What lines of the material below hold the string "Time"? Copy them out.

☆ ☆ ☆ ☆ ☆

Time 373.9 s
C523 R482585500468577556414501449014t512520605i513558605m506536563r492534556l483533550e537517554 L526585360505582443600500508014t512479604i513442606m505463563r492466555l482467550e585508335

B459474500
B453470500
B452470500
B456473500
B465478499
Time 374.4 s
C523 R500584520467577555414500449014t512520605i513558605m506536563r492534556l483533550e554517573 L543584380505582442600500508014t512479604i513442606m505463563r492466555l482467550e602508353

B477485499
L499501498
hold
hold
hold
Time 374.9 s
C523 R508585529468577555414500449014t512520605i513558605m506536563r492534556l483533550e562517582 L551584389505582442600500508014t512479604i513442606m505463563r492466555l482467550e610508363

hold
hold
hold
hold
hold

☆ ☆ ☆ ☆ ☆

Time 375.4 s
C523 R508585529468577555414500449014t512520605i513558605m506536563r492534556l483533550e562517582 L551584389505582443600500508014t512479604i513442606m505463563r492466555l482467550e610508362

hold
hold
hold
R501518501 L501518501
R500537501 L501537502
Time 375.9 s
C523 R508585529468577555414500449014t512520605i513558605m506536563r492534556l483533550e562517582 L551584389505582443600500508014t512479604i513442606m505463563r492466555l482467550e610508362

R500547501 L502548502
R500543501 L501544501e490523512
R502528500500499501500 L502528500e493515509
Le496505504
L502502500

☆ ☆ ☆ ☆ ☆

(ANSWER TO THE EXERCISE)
Time 373.9 s
Time 374.4 s
Time 374.9 s
Time 375.4 s
Time 375.9 s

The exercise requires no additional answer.